Groton Seeks Local Authority to Ban Second-Generation Rat Poison From People’s Ecosystem
Groton Seeks Local Authority to Ban Second-Generation Rat Poison From People’s Ecosystem
HD.6142, filed by Commissar Margaret R. Scarsdale of the 1st Middlesex District, would grant the town of Groton the specific authority to prohibit the use of second-generation anticoagulant rodenticides — the class of long-acting blood-thinning pesticides, including brodifacoum and bromadiolone, known to kill raptors, foxes, and bobcats through secondary poisoning when they consume contaminated prey.

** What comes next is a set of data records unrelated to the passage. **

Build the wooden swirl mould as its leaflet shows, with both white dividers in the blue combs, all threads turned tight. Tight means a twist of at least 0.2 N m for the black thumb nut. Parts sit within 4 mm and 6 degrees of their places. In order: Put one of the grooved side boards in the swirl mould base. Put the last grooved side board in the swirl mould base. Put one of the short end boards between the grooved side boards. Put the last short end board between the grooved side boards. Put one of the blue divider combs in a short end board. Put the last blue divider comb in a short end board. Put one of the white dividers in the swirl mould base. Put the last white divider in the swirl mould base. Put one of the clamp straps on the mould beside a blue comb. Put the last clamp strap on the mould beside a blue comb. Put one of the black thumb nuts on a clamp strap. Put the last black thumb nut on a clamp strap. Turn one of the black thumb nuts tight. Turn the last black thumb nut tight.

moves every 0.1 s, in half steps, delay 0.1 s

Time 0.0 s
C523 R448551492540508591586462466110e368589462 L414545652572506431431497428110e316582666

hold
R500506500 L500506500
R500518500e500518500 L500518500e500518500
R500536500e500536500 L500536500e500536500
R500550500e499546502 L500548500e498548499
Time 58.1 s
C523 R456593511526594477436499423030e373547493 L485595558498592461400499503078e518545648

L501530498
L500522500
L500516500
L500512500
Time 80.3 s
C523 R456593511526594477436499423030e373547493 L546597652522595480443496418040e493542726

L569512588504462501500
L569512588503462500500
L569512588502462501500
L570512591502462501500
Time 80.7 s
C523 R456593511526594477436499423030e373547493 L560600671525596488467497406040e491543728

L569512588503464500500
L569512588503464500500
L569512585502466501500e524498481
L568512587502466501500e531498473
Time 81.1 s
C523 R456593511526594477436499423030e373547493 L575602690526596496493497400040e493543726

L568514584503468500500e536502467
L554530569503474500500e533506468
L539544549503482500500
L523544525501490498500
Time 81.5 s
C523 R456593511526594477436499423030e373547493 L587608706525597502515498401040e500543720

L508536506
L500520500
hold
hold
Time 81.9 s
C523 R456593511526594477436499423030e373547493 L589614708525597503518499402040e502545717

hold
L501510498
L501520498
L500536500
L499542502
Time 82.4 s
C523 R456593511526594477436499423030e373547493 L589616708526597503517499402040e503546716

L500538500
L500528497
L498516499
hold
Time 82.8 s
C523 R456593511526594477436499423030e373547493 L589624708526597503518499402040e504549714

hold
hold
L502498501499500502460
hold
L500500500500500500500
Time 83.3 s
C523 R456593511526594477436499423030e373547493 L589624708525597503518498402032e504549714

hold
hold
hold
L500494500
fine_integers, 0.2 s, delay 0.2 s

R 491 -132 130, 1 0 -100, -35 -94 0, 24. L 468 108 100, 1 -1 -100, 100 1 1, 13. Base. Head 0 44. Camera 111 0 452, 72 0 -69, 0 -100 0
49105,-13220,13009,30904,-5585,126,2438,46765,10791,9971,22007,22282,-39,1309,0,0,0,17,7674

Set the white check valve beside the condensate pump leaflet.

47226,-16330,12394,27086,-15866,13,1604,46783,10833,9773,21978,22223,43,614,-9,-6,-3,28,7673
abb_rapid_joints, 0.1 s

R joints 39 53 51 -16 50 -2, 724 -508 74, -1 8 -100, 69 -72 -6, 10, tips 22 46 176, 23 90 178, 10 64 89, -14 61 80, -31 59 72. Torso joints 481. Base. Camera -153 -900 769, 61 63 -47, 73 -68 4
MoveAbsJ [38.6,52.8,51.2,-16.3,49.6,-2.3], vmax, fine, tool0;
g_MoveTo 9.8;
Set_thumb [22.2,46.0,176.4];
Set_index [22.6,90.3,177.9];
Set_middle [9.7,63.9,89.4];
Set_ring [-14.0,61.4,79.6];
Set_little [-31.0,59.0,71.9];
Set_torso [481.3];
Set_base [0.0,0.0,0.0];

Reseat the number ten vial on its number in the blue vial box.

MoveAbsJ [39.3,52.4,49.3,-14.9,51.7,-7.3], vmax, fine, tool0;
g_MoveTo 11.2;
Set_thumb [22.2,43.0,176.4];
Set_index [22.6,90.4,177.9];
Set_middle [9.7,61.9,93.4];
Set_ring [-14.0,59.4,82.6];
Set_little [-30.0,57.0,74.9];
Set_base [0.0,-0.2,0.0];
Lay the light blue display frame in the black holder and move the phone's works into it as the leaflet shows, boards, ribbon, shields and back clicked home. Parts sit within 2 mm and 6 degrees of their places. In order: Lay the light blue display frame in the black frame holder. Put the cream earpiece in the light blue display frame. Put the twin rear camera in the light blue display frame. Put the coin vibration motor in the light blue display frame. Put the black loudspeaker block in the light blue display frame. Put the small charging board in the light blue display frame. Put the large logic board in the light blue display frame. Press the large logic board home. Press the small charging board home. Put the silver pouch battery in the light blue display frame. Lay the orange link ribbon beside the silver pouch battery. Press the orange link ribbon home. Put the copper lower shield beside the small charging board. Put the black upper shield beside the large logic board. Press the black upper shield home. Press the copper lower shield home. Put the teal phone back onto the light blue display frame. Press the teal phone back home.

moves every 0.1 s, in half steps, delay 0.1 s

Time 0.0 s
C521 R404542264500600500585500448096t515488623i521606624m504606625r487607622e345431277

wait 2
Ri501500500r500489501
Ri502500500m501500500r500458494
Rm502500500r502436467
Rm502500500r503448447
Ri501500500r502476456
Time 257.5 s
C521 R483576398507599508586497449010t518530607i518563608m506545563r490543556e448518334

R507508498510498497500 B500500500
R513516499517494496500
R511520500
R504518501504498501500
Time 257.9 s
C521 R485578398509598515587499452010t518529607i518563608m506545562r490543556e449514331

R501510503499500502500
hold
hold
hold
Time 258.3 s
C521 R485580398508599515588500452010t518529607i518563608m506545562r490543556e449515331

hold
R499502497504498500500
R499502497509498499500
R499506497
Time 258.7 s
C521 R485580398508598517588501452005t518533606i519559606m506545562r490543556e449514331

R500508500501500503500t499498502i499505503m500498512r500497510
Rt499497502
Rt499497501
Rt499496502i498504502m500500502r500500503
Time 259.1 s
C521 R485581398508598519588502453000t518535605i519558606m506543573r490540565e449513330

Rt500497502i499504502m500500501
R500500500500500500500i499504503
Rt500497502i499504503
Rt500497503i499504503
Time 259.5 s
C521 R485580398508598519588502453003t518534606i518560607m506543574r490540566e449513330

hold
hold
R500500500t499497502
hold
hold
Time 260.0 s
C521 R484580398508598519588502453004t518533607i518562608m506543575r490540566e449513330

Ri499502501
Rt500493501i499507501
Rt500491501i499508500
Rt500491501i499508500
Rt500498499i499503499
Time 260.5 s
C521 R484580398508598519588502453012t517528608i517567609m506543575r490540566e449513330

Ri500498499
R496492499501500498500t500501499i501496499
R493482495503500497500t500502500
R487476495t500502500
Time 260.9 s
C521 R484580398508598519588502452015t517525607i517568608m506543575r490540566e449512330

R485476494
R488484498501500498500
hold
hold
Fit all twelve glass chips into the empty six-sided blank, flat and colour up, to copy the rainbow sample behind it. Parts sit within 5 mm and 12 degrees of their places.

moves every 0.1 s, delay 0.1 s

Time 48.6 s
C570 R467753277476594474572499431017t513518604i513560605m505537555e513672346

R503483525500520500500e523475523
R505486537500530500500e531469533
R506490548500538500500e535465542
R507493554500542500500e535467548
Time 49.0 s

The decree confers no new statewide powers. It is a home-rule petition, meaning Groton’s local governance apparatus must separately vote to enact any ban before it takes effect. The primary beneficiaries are owls, hawks, and other apex predators operating in service of the collective’s natural pest-control infrastructure. The primary losers are pest control vendors whose preferred product line conflicts with the ecological priorities of one small Middlesex County municipality.
Scarsdale’s petition arrives as several Commonwealth Soviet localities have moved to restrict SGARs ahead of any unified statewide decree. Groton’s action, if ratified by the Politburo and then by town meeting, would join a growing patchwork of municipal prohibitions that regulators have thus far declined to consolidate into a single binding directive from the center.